There is a less obvious issue with this approach to maintaining the client state. The problem with this solution is that, while it initially will yield all open orders for client "Adam", this scenario is unable to stay in sync with the server. For example, when the order for Adam is filled, the State changes to State=Filled. This means that, inside AMPS, the order on the client will no longer match the initial filter criteria. The client will continue to display and maintain these out-of-sync records. Since the client is not subscribed to messages with a State of “Filled,” the GUI client would never be updated to reflect this change.

OOF Processing in a sow_and_subscribe Command

The final solution is to implement the same sow_and_subscribe query which was used in the first scenario. This time, we use the filter requests only for the State that we're interested in, but we add the oof option to the command so the subscriber receives OOF messages.

/Client = "Adam" AND /State = "Open"
options: oof

AMPS will respond immediately with the query results, exactly as it does with a sow_and_subscribe command that does not use the oof option.

This approach provides the following advantage: for all future messages in which the same Open order is updated, such that its status is no longer Open, AMPS will send the client an OOF message specifying that the record which previously matched the filter criteria has fallen out of focus. AMPS will not send any further information about the message unless another incoming AMPS message causes that message to come back into focus.
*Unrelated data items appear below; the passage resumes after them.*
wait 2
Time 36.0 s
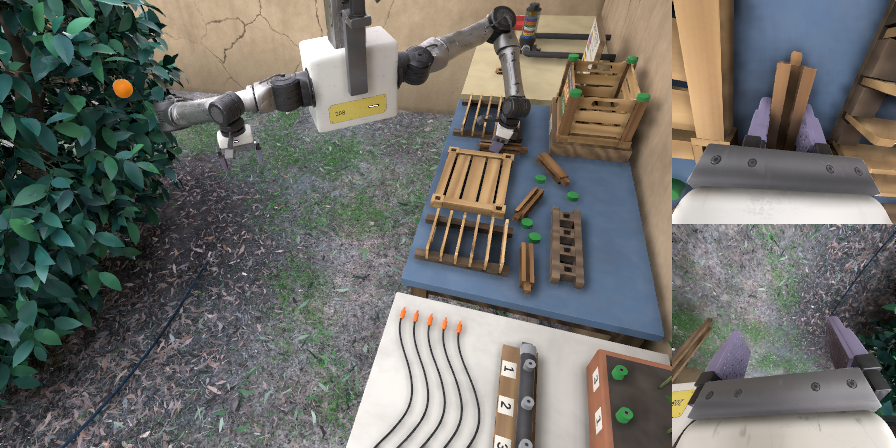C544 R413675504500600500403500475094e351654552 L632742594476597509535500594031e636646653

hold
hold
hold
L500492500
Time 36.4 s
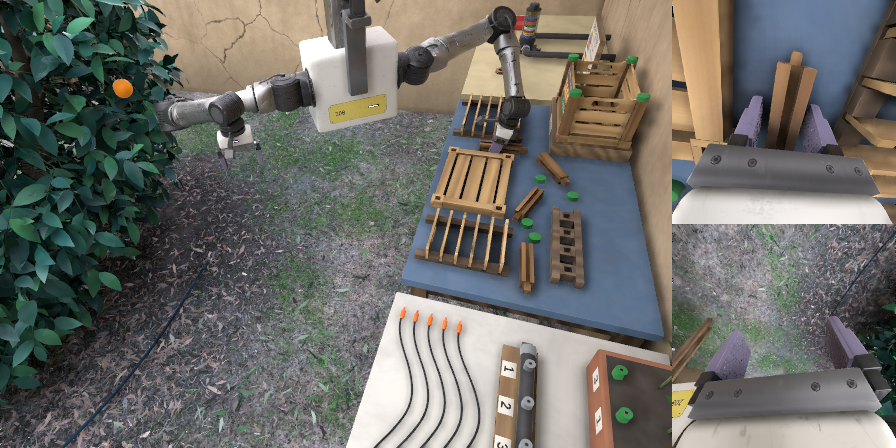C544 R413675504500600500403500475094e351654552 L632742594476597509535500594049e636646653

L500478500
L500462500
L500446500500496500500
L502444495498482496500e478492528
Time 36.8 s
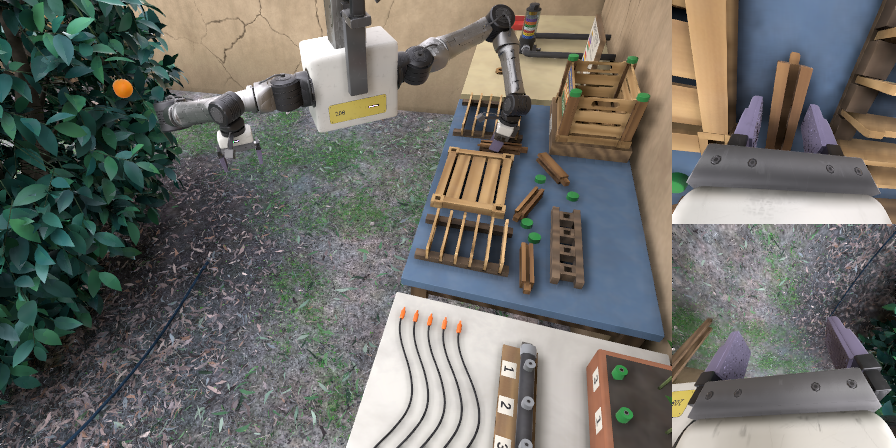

In the following diagram, the Publisher publishes a message stating that Adam’s order for MSFT has been fulfilled. When AMPS processes this message, it will notify the GUI client with an oof message that the original record no longer matches the filter criteria. The oof message will include a Reason field with it in the message header, defining the reason for the message to lose focus. In this case the Reason field will state match since the record no longer matches the filter.

AMPS will also send oof messages when a message is deleted or has expired from the SOW topic.

We see the power of the oof message when a client application wants to have a local cache that is a subset of the SOW. This is best managed by first issuing a query filter sow_and_subscribe which populates the GUI, and enabling the oof option. AMPS informs our application when those records which originally matched no longer do, at which time the program can remove them.